Real-time ultrasound-guided femoral vein catheterization during cardiopulmonary resuscitation.

Author information

1
Department of Emergency Medicine, Highland General Hospital, Oakland, California, USA. hilty@itsa.ucsfi.edu

Abstract

STUDY OBJECTIVE:

To compare the use of real-time-ultrasound guidance with the standard landmark-oriented approach for obtaining femoral vein catheterization in patients requiring intravenous access during CPR.

METHODS:

Prospective, randomized, paired subject-controlled clinical trial in the setting of an urban teaching county hospital emergency department. The study comprised a convenience sample of 20 patients presenting with apnea and pulselessness in the ED. Each patient received bilateral femoral lines, one by ultrasound guidance and one by the landmark approach (control). Randomization determined which technique and which side would be attempted first. The following parameters were recorded: time to initial flash of blood, time to completion of catheterization, number of needle passes, and rate of arterial catheterization. CPR and Advanced Cardiac Life Support protocols were continued during both procedures.

RESULTS:

Real-time ultrasound-guided catheterization had a higher success rate (90% versus 65%, P = .058), a lower number of needle passes (2.3 +/- 3 versus 5.0 +/- 5, P = .0057), and a lower rate of arterial catheterization (0% versus 20%, P = .025) than the standard landmark-oriented approach.
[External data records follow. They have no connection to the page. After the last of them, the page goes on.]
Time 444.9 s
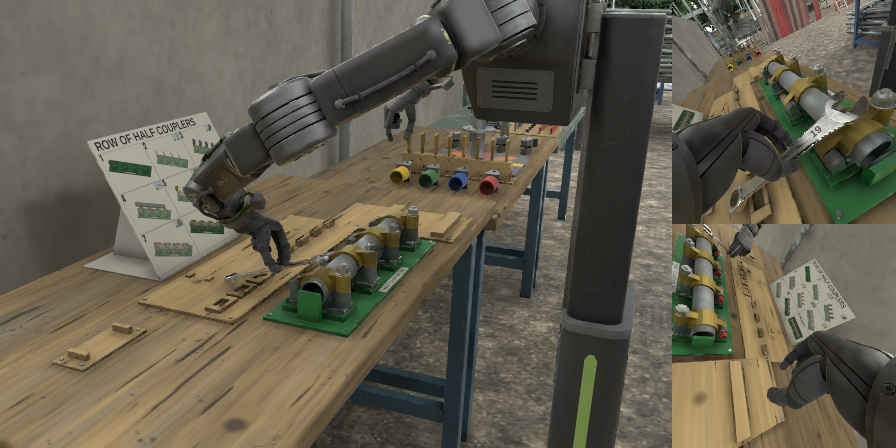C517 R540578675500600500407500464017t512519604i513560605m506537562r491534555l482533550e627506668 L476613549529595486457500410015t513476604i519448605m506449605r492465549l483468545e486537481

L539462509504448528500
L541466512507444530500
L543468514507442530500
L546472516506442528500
Ultrasound was also slightly faster in time to blood flash and in time to catheterization. An incidental finding of interest was that real-time ultrasound demonstrated the presence of femoral vein pulsations during CPR.

CONCLUSION:

Real-time ultrasound-guided femoral vein catheterization was faster and produced a lower rate of inadvertent arterial catheterization and a higher rate of success during CPR than the standard landmark-oriented approach. Also, ultrasound demonstrated that palpable femoral pulsation during CPR is venous rather than arterial.

Comment in

  • ACP J Club. 1997 Jul-Aug;127(1):15.
PMID:
9055771
[Indexed for MEDLINE]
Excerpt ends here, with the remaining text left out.